Here’s a not-so-secret secret about my friend, something his people have known about him since time immemorial.
He was a tenderheart.
All the blue collar bravado was a front. He was a sensitive dude, not unlike myself. That might be why synchronicity pushed our paths to cross when we were kiddos, and our tendency for overt emotional reaction could be the reason we were both so susceptible to distractions, that in a hard world too fearful of its own shadow, we turned to flights of destructive fancy.
We created building block moments in time, a soupcon of flashpoint events defining the courses of our lives, some occurring in barrel-bottom darkness, others in the blazing daylight of epiphany.
He saved my life more than once.
We raised dogs together.
I helped him bury his favorite doggie by a river bank.
(Few things will make a country boy dude weep more than losing his dog. I know that as sure as I know the sun sets each day. Been there, done that, bought the tee shirt).
He was there for me when I first faced death straight in the face.
I was there for him when he first did the same.
We cried together.
We laughed together.
Actually, nobody has ever made me laugh harder than he did, and I’m notoriously difficult to amuse.
A byproduct of his passing is that philosopher’s voice in my head, an abrasive member of my inner cast of thousands, currently bellowing at top volume. That inner dude is envious of my friend, because it’s likely he now knows more about the meaning of life and the universe at large than I ever have, yet it’s equally possible he always did. People underestimated him. Actually, he frequently underestimated himself. But I like to think I didn’t.

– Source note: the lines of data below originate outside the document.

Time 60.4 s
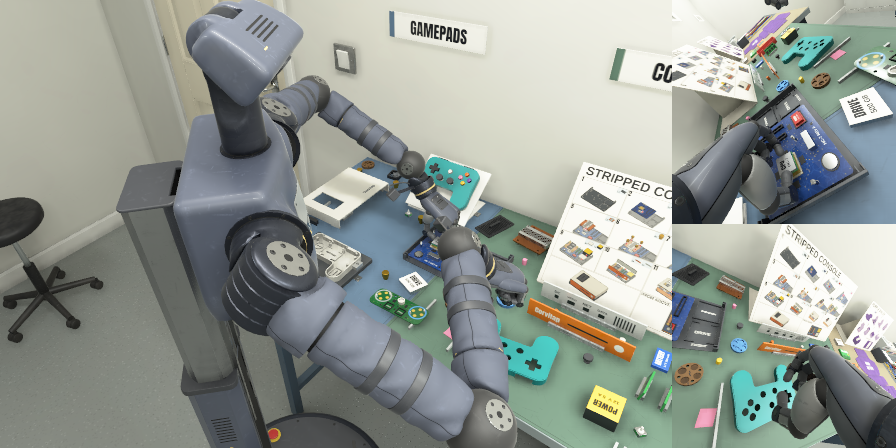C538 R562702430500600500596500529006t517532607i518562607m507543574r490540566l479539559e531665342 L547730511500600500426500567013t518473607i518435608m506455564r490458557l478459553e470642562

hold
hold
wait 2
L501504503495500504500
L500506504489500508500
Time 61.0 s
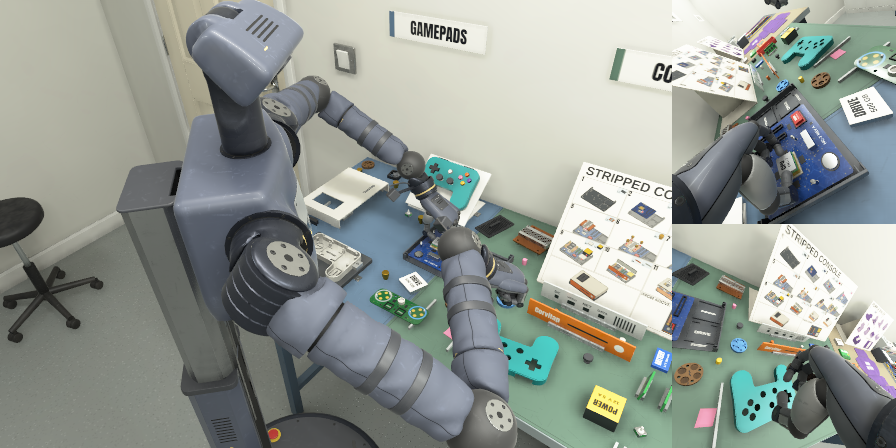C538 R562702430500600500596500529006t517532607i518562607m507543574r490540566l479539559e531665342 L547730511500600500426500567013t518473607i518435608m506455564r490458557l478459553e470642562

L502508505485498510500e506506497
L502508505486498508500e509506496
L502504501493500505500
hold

His demons never deterred me a single time, even when he wanted them to do so, for we had somehow, amazingly, created a lasting synergy with one another, on the sun-dappled soccer fields and the chalky community theater stages and the grimy pool halls and the rolling hills of our central coast back country, a kinship beyond cliques and politics and social standings. That guy’s higher being was chock-full of light and love. I was fortunate enough to know that aspect of him. Despite all evidence to the contrary, I thought the crabgrass son of a bitch was gonna live forever.
I missed you before you died, man. Now, I’m gonna miss you even more, until I too take that passage unto the great light of beyond.

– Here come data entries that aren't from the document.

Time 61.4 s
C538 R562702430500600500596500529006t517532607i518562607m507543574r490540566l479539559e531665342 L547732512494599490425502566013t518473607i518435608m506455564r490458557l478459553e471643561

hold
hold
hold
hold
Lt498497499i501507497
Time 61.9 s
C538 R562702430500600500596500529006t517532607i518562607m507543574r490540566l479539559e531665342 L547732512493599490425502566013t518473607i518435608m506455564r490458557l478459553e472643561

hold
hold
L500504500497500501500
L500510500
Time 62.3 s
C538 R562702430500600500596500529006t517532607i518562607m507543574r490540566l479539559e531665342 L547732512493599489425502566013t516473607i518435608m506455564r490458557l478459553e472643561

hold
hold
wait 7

And I figure the first thing I’ll say, if at some point I happen to stumble upon wherever you’ve landed in those higher spheres, will be…
Rack ‘em up.
That’s all I got.




What a beautiful, honest ode to your best friend. I want to say something important about it, and the words ‘I’m sorry for your loss’ feel so cliche, but they’re said so often because they’re so true.
Thank you for the glimpse into your friendship and your coming of age.
Powerful memories of my own flood back after reading this profound memorial. My best friend was my identical twin brother. Both of us still kicking at 71 yrs. of age, across town from one another, knowing what the other is thinking without any need to go back. Licking our own wounds from past and present addictions to various experiments and stimuli. Very moving post, Mr. Bard. Thank you so much.